It’s hardly news when a video “goes viral” these days. “Going viral” just means that people are passing something along to more people, and those people are passing it along, and those people are passing it along. Sort of like, well, a virus.
Happens a lot with the internet. It happened before the internet, too. I remember seeing faded fifteenth-generation photocopied jokes passed around the office, long before anyone had dreamed up the prefix “http”.
Going viral just mean that people think something is interesting enough or important enough to send it to others.
A recent virality that came my way is a video clip about wealth inequality in the U.S.

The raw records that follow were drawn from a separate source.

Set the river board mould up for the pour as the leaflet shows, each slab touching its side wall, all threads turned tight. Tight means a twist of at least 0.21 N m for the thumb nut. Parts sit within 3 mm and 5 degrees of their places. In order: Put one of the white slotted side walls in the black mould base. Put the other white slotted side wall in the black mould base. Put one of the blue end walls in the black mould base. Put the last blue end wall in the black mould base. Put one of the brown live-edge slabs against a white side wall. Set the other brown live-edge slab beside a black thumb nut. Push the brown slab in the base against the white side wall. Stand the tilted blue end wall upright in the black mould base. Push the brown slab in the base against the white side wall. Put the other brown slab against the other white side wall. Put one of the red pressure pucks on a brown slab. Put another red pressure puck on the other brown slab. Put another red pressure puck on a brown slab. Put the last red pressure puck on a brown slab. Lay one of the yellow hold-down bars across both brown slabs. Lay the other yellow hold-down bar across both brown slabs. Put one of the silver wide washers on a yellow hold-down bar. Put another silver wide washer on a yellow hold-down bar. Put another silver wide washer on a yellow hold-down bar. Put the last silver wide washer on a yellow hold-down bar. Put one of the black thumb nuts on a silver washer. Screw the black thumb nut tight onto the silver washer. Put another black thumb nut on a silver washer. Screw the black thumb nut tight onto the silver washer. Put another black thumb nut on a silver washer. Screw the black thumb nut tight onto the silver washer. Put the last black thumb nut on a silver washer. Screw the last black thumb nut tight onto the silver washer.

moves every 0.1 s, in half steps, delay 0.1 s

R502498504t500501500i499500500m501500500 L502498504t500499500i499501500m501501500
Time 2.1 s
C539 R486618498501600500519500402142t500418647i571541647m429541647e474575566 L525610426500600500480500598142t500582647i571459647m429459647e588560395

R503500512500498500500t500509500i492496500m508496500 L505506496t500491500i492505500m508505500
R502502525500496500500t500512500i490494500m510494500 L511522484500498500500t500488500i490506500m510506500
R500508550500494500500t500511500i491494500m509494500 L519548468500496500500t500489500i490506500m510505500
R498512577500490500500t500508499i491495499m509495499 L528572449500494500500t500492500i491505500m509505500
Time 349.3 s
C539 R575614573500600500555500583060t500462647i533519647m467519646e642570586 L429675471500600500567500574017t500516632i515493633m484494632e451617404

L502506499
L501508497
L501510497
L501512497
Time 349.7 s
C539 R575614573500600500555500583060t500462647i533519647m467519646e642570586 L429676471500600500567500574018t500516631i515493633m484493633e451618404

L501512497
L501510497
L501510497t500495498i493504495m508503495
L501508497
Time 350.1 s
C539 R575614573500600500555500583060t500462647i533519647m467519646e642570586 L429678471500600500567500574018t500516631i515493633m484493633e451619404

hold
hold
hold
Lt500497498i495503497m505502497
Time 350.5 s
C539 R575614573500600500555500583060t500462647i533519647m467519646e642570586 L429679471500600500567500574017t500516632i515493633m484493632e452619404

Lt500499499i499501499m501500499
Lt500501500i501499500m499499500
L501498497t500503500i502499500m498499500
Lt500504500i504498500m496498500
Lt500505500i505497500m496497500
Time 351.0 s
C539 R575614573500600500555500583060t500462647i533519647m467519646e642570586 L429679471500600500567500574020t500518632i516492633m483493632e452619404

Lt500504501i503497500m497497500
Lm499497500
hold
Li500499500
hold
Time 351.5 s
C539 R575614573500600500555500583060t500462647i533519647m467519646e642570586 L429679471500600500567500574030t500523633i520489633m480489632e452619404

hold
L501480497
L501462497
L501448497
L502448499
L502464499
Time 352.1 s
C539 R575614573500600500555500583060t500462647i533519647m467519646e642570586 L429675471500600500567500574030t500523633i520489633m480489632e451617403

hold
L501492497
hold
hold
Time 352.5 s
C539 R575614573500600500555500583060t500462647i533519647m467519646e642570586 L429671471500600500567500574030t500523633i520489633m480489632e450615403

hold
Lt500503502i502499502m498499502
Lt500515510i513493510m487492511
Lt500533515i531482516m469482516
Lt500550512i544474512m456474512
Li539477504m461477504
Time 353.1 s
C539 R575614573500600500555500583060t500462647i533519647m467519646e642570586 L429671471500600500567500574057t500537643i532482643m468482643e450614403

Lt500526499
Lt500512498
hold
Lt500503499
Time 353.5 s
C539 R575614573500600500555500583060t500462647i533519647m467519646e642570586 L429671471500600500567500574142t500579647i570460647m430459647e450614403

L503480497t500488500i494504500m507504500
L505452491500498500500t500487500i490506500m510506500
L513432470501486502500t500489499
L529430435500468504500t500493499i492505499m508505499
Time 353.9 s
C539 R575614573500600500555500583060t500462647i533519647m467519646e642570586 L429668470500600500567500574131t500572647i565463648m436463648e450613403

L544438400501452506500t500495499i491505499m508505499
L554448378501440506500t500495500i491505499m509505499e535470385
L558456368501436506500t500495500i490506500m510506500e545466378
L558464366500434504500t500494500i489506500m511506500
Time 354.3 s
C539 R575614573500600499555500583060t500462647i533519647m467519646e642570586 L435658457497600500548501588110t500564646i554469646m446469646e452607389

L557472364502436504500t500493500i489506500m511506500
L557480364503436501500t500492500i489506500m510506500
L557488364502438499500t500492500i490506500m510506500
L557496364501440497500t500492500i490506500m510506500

Inequality, like viruses, is not new. Americans talked about it in the 70s, back in the days when, by some measures, it was actually decreasing. They talked about it more in the 80s. And maybe a little less in the 90s, maybe because it didn’t seem to be getting much worse then. And then more again in the Aughties.
In truth, they never should have stopped talking about it. Inequality has been increasing in the U.S. pretty steadily for decades. It increased severely in the 80s, with the Reagan Revolution of decreasing taxes and “regulation”.
Inequality increased in the 90s, too, despite having a Democratic President and an economic boom. That boom did lift nearly all boats, but it lifted the richest boats a lot more than the poorest.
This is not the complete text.